Check with simple mapping:

PUT /check_index
{
  "mappings": {
    "properties": {
      "user_id":    { "type": "text" },  
      "price":   { "type": "integer"  },
      "goods_count":  {"type": "integer"}
    }
  }
}

I want to build table visualization like that:

________________________________________________________________________
  user_id  |   user_phone  | average_price       |    sum_goods_count  |
___________|_______________|_____________________|______________________
     1     |       123     |       512           |         64          |
___________|_______________|_____________________|______________________
     2     |       456     |       256           |         16          | 
___________|_______________|_____________________|______________________

So my questions are:

  1. Is it real?

  2. Do I understand correctly that I need to query these two indexes, get a list of users, and then in a loop create shopping carts with checks?

ArtSav
  • 132
  • 1
  • 10
  • what is the use of `user_index` in getting your expected output? Because the fields that your expected output contains are present in `check_index` also. – ESCoder Sep 17 '20 at 10:24
  • @Bhavya Gupta, This is just an example, the real challenge is much more complex and I need to build a table with fields from both indices.
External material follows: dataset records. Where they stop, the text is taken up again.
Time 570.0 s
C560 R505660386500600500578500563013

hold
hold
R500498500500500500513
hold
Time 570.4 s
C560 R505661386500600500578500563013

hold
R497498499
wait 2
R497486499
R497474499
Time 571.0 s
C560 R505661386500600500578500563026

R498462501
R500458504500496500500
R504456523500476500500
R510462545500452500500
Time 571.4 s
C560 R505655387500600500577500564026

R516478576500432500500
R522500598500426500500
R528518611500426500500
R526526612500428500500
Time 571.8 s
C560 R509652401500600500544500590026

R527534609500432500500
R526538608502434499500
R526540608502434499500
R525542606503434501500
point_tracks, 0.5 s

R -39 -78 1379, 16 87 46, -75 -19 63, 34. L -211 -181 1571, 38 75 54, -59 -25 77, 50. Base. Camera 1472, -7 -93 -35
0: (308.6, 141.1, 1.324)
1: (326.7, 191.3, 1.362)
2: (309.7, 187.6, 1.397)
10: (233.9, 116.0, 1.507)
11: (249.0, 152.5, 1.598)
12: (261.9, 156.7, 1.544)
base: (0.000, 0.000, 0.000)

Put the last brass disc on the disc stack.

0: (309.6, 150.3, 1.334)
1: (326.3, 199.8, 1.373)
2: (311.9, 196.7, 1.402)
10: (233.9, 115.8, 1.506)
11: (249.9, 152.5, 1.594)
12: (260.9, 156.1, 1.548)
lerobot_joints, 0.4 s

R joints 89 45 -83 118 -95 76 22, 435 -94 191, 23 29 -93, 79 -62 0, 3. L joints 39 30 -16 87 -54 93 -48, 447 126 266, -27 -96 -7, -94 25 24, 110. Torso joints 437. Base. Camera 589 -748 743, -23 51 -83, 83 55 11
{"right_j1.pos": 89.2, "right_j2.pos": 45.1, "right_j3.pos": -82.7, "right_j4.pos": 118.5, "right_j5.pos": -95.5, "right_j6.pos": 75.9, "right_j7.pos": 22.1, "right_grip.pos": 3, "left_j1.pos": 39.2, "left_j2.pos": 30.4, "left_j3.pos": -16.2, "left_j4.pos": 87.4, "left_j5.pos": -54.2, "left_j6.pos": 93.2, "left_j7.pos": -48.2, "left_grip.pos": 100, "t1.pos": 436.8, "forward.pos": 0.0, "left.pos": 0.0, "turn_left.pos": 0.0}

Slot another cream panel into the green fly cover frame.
I was hoping that someone would be able to give me an idea of how to implement it or how to approach this problem. – ArtSav Sep 17 '20 at 10:31

1 Answers1

2

First thing first, you should try to de-normalize data in ES as much as possible to get the best performance and capability offered by it, And I went through the samples provided by you and comments in the question and it seems it can be easily achieved in your use-case and shown in below example, by combining user and check index into single index.

Index mapping

{
    "mappings": {
        "properties": {
            "user_id": {
                "type": "text",
                "fielddata": "true"
            },
            "price": {
                "type": "integer"
            },
            "goods_count": {
                "type": "integer"
            }
        }
    }
}

Index Data:

With the index mapping defined above, index these three documents, where one document is having "user_id":"1" and 2 documents have "user_id":"2"

{
    "user_id":"1",
    "price":500,
    "goods_count":100
}
{
    "user_id":"2",
    "price":500,
    "goods_count":100
}
{
    "user_id":"2",
    "price":100,
    "goods_count":200
}

Search Query:

Refer to ES official documentation on Terms Aggregation, Top Hits aggregation, Sum aggregation and Avg aggregation to get detailed explanation.

{
  "size": 0,
  "aggs": {
    "user": {
      "terms": {
        "field": "user_id"
      },
      "aggs": {
        "top_user_hits": {
          "top_hits": {
            "_source": {
              "includes": [
                "user_id"
              ]
            }
          }
        },
        "avg_price": {
          "avg": {
            "field": "price"
          }
        },
        "goods_count": {
          "sum": {
            "field": "goods_count"
          }
        }
      }
    }
  }
}

Search Result:

{
  "took": 10,
  "timed_out": false,
  "_shards": {
    "total": 1,
    "successful": 1,
    "skipped": 0,
    "failed": 0
  },
  "hits": {
    "total": {
      "value": 3,
      "relation": "eq"
    },
    "max_score": null,
    "hits": [
      
    ]
  },
  "aggregations": {
    "user": {
      "doc_count_error_upper_bound": 0,
      "sum_other_doc_count": 0,
      "buckets": [
        {
          "key": "2",
          "doc_count": 2,
          "top_user_hits": {
            "hits": {
              "total": {
                "value": 2,
                "relation": "eq"
              },
              "max_score": 1.0,
              "hits": [
                {
                  "_index": "stof_63925596",
                  "_type": "_doc",
                  "_id": "2",
                  "_score": 1.0,
                  "_source": {
                    "user_id": "2"
                  }
                },
                {
                  "_index": "stof_63925596",
                  "_type": "_doc",
                  "_id": "3",
                  "_score": 1.0,
                  "_source": {
                    "user_id": "2"
                  }
                }
              ]
            }
          },
          "avg_price": {
            "value": 300.0
          },
          "goods_count": {
            "value": 300.0
          }
        },
        {
          "key": "1",
          "doc_count": 1,
          "top_user_hits": {
            "hits": {
              "total": {
                "value": 1,
                "relation": "eq"
              },
              "max_score": 1.0,
              "hits": [
                {
                  "_index": "stof_63925596",
                  "_type": "_doc",
                  "_id": "1",
                  "_score": 1.0,
                  "_source": {
                    "user_id": "1"
                  }
                }
              ]
            }
          },
          "avg_price": {
            "value": 500.0
          },
          "goods_count": {
            "value": 100.0
          }
        }
      ]
    }
  }
}

As you can see in the search results above, for "user_id":"2" the average price is (500+100)/2 = 300 and sum of goods_count is 100+200 = 300.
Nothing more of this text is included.